“Scott Borchetta never gave Taylor Swift an opportunity to purchase her masters, or the label, outright with a check in the way he is now apparently doing for others,” the 29-year-old singer’s lawyer Donald Passman told HollywoodLife in a statement on July 2. This new statement is the first time Taylor has spoken out since she blasted Scooter Braun and Big Machine Label head Scott Borchetta on Tumblr on June 30, when she said she was “grossed out” by Scooter’s recent acquisition of Big Machine Label Group and her entire music catalog. Scott, who worked with Taylor from 2006 until she left his record label for Universal Music Group late last year, responded to Taylor’s Tumblr post with his own “truth” and said the singer was bending the truth.

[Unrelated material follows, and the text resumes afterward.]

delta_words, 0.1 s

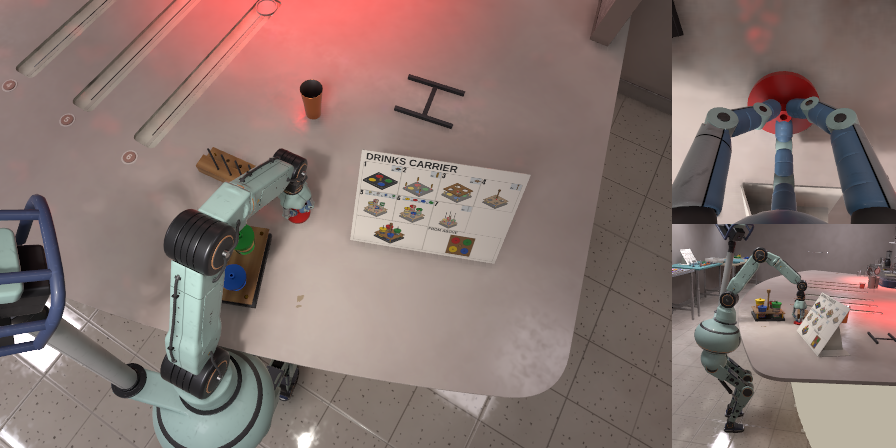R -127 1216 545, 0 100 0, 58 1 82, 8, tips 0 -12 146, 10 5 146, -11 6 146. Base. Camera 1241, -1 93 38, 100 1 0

In his own letter, which was posted on the label’s website, Scott said that a deal he offered Taylor before she left, gave her “100% of all Taylor Swift assets … to be transferred to her immediately upon signing the new agreement. We were working together on a new type of deal for our new streaming world that was not necessarily tied to ‘albums’ but more of a length of time.” But in Taylor’s Tumblr post, she said the deal she was offered involved earning just one album back for each “new one I turned in.” She added, “I walked away because I knew once I signed that contract, Scott Borchetta would sell the label, thereby selling me and my future. I had to make the excruciating choice to leave behind my past.”
Taylor then went on to say that learning Scooter had purchased her “life’s work” was her “worst nightmare”. She explained, “Now Scooter has stripped me of my life’s work, that I wasn’t given an opportunity to buy. Essentially, my musical legacy is about to lie in the hands of someone who tried to dismantle it. This is my worst case scenario.” As for Scott, Taylor added, “This is what happens when you sign a deal at 15 to someone for whom the term ‘loyalty’ is clearly just a contractual concept. And when that man says ‘Music has value,’ he means its value is beholden to men who had no part in creating it.”
At this time, it’s not yet clear what sort of outcome may come as a result of this, but since Taylor’s initial Tumblr post, fellow singers, including Katy Perry, Miley Cyrus, Camila Cabello and more, have come to her defense, saying that all musicians should be given the opportunity to own their music.